The Devil’s Hideout (2022)

Rating: C

Dir: Marc Carreté
Star: Joan Frank Charansonnet, Patrícia Bargalló, Miquel Sitjar, Joan Massotkleiner
a.k.a. Lagunas, la guarida del diablo

It’s safe to say the reputation of Josué (Charansonnet) around the small rural town where he lives, is mixed, to put it mildly. He hasn’t been dealt the best of hands, now being the only caretaker of his mentally-ill brother, who lives with Josué in the large, run-down house inherited from their parents. He runs the local shop, similarly passed down to him, but his customers are few, and friends even fewer. The closest is the local prostitute, Abigail (Bargalló), who plies her trade by the station. It’s all very clearly wearing on Josué, both physically and mentally, and the brother’s increasing violent tendencies push things to, then past, a breaking point.

What stands out here is the casting of, and performance by, Charansonnet. He looks almost at death’s door, from the first time we see him, a man ground down by life’s burdens to a mere shell of a man. If you told me he developed chronic anaemia like his character, as part of some twisted version of method approach to the role, I’d believe you. It is horrific to watch a person who is shuffling through life, little more than a zombie, yet there is a certain poignancy to Josué as well.

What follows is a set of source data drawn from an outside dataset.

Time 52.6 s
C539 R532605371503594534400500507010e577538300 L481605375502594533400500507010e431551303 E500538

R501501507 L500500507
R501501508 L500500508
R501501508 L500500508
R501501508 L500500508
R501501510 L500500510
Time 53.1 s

You feel there is a good man in there somewhere, even if the merest shadow remains, and his strong religious faith is one of the few aspects of his humanity still present. 

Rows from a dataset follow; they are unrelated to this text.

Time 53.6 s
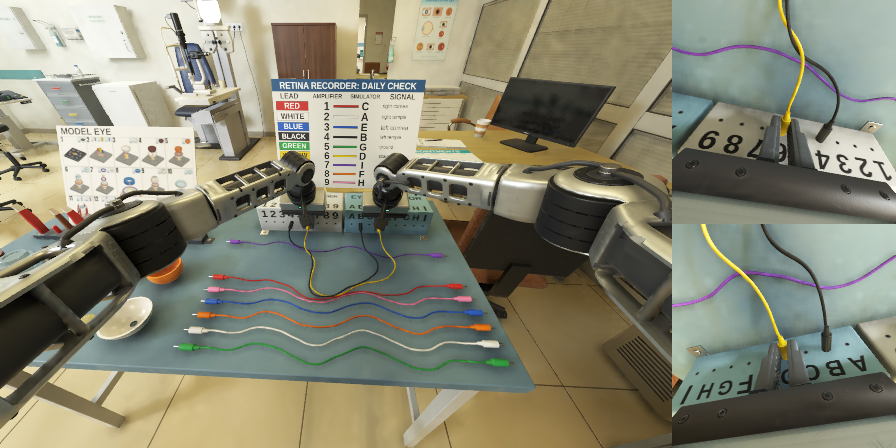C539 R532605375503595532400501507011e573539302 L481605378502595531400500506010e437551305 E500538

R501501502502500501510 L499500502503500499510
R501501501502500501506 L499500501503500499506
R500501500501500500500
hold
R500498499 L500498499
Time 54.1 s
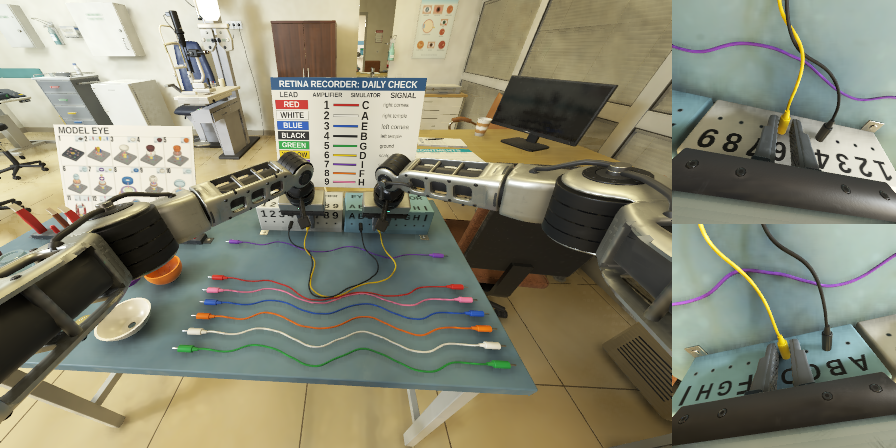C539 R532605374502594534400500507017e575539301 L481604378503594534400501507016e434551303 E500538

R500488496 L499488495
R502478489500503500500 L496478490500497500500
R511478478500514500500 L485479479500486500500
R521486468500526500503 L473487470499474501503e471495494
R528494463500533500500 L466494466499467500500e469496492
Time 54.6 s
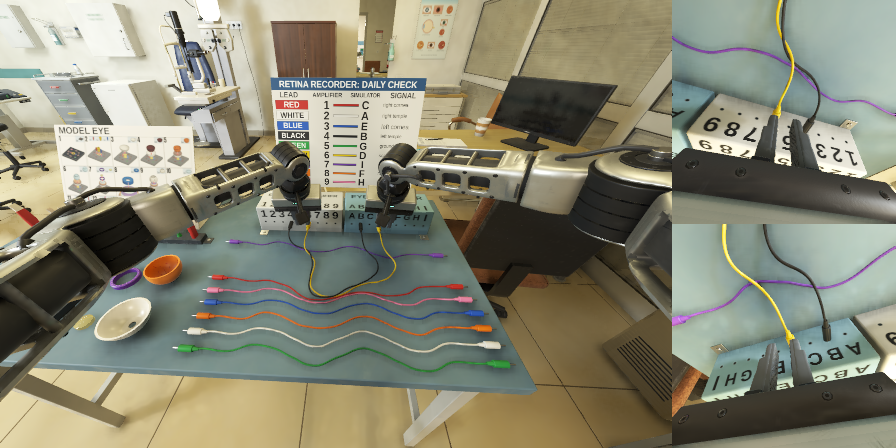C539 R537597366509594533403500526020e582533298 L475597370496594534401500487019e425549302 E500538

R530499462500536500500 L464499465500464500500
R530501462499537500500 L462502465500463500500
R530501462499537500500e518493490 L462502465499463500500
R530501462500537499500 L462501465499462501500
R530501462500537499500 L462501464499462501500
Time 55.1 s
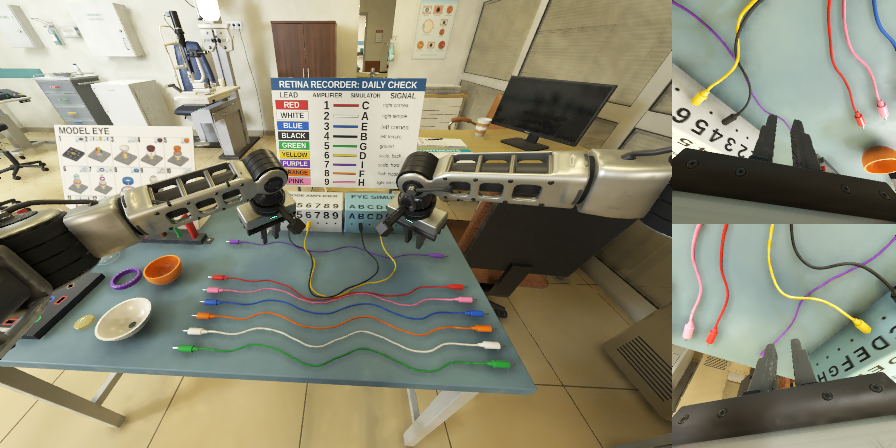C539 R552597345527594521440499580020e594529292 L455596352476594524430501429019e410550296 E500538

The problem is, the rest of the film appears to be operating in a different dimension. It’s a small cast, and none of the other performers come over as more than single-sentence tropes. The tart with a heart. The kindly yet ineffectual man of the cloth. The nosey neighbour. To keep the film balanced, it needs an opposing force of similar strength, to push against Josué. Either because or in spite of this imbalance (and I’m unsure which), he ends up operating as both the film’s hero and its villain. That is an almost impossible trick to pull off, and despite Charansonnet’s valiant efforts, he’s not able to do so. 

The other issue is the plot. It drops the ball badly in the final act, going in a more direct and less psychological direction, one which feels at odds with most of what we have seen to that point. The fact we did not get to see Josué’s brother, only hearing his demented yelling, led to… certain inescapable conclusions, shall we say. That the movie chose a different direction is laudable. That the makers chose one apparently borrowing elements from a third-tier Evil Dead knock-off, is rather less praiseworthy. I can’t quite identify the precise moment at which the film jumped the shark, yet by the time the credits roll, I had a feeling this might have happened. Given an incredibly strong first half-hour, it’s a shame it was unable to build on the solid foundation and Charansonnet’s portrayal.